As her latest criminological adventure begins, it’s 31st August 1939 and, while the rest of the country prepares for war, Josephine is concentrating on spending a few quiet days at her cottage in the Suffolk village of Polstead with lover Marta Fox before the actress has to depart for Hollywood and the opportunity to work on a film with Alfred Hitchcock. She’s not able to fully escape the chaos caused by the upcoming conflict, however, as she and Marta are roped into helping Hilary Lampton, the local vicar’s wife, organise the horde of children who have been evacuated from London to the apparent safety of the countryside.

The children’s arrival in the village is fraught and, as far more turn up than were expected, Josephine and Marta agree to temporarily house a young boy named Noah, while his five-year-old sister Betty is sent to stay with the eccentric Herron siblings—elderly sisters Lillian and Florrie and their cosseted brother Edmund—at the stately Black Bryony. Although the majority of the villagers sincerely want to help the evacuees, some are definitely after cheap labour to work on their farms, whereas others have something of a shopping list when it comes to who they are willing to accept into their homes. Upson does a sterling job of elucidating the trauma of the experience for both the children and the parents they have to leave behind.

As the children begin to settle into their temporary homes, attention in Polstead turns to the annual village fete, which is another thing that Josephine finds herself coerced into helping with—in this case, she’s to be responsible for judging the various baking and prize vegetable competitions held during the fete. She has to pass up that honour though when word gets around that a local girl, five-year-old Annie Ridley, has gone missing, having last been seen sometime the preceding evening heading to her grandmother’s house due to her parents being preoccupied with making arrangements for their evacuees. A cloud of deep concern and suspicion quickly descends and the villagers break away from the fete to search for the missing girl.

Fortuitously, Josephine’s pet policeman, DCI Archie Penrose, is taking a break from solving crimes in the capital and visiting Polstead for the day with his new lady friend and her children. Theirs is an extremely complicated relationship, what with Archie being responsible for the arrest and, therefore, the execution of her first husband, so it’s good to see them out and about for the day like a regular family, even if the outing is interrupted by news of the disappearance. Due to his considerable experience with Scotland Yard, Archie takes charge of the investigation for the local police and begins to make enquiries into both Annie’s possible location and the whereabouts of the village’s more dodgy characters.
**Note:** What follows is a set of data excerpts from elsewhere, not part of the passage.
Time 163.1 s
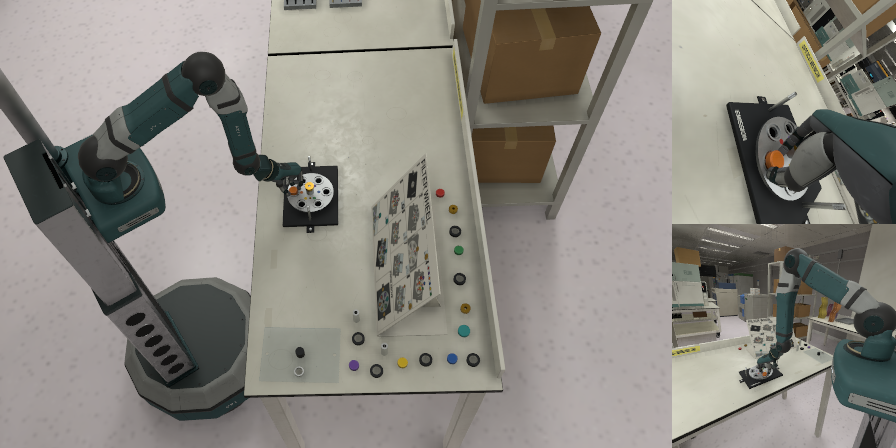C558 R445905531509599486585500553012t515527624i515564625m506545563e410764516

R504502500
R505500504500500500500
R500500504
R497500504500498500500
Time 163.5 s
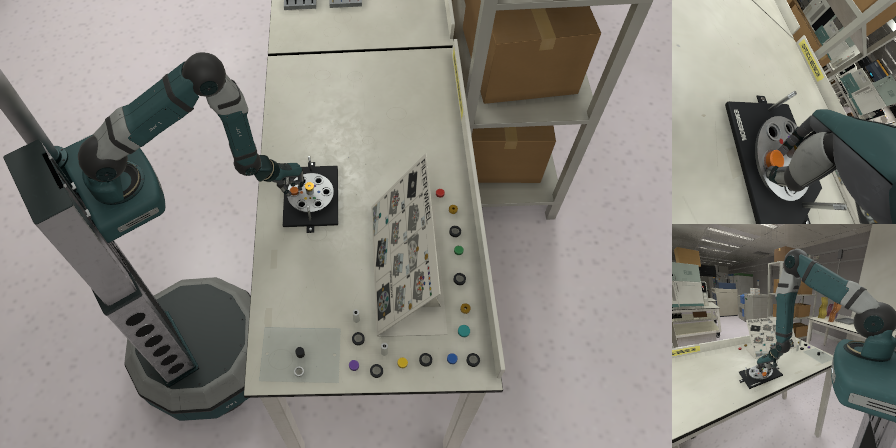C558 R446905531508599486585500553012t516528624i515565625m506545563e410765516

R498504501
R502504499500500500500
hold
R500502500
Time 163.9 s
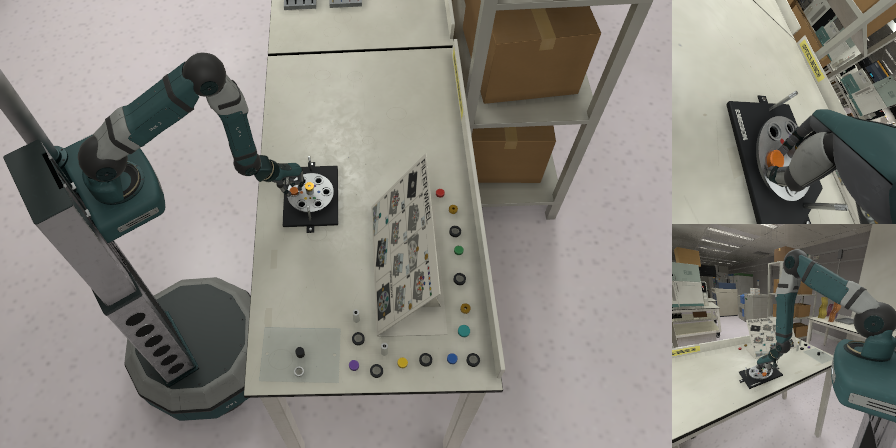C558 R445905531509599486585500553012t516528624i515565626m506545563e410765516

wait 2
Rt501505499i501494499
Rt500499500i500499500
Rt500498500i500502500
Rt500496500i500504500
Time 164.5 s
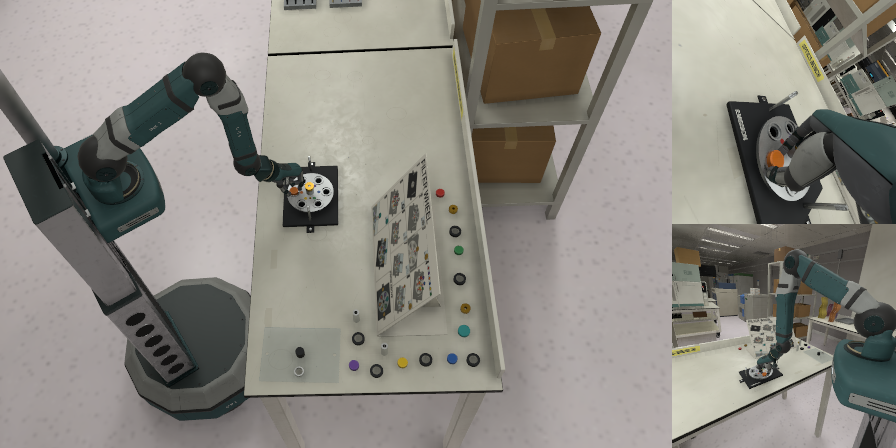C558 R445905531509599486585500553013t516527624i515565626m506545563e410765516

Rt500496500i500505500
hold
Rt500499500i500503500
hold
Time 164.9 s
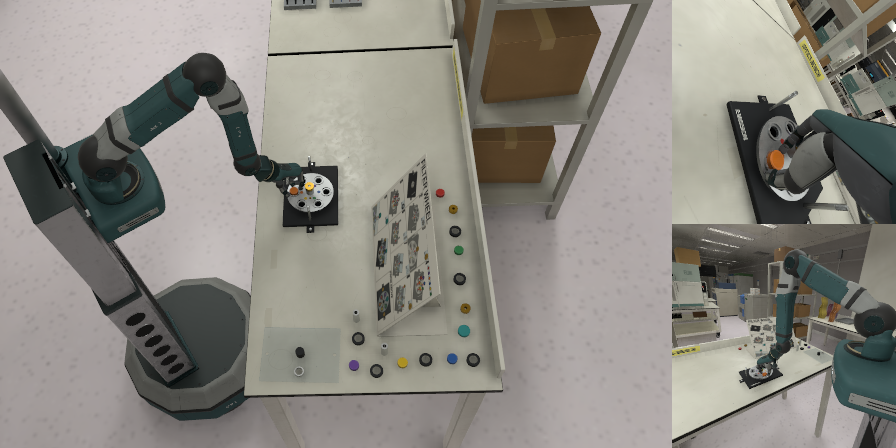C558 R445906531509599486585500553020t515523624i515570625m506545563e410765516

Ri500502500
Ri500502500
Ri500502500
Of course, despite her best intentions, Josephine also gets drawn into the case and this time round, she gets a little help from another doyen of crime fiction: Margery Allingham, author of the Albert Campion novels, who lives in a village near Polstead and was accidently also invited to judge at the fete. There’s a wonderful bit of banter back and forth between the two as to who will be the first to feature a village fete in one of their novels—A Fete Worse Than Death, perhaps?—and some amusing shade gets thrown at fellow local author Dorothy L. Sayers too. If only Agatha Christie had turned up as well, there would have been a true Golden Age crime fiction dream team in Polstead and the case would have been over before it even began.

As it happens, Margery Allingham has far more local knowledge than Josephine, including a familiarity with the peculiar Herron family, which proves helpful in cracking the mystery behind the mystery of Annie’s disappearance. Aside from being in the right place at the right time on one key occasion, Josephine actually acts as more of an observer during the events of Dear Little Corpses, rather than as a supersleuth hot on the trail of the villain. This sense of detachment highlights her outsider status, but also reflects the otherworldly and surreal atmosphere that often descends when a crime involving a crime occurs. She does still get the chance to demonstrate her astounding understanding of human nature and her compulsion to fight for the underdog though.

In Dear Little Corpses, Upson blends fact with fiction in a masterful way, crafting a troubling plot that envelops the characters—both those based on real people and those who are wholly fictional—in a darkness that somehow manages to exceed that associated with the forthcoming war. It all makes for a powerful story that delivers an emotional punch to the gut on several occasions as Josephine, Marta and Archie attempt to find the truth as the serene façade of Polstead crumbles and the wider world starts to disintegrate.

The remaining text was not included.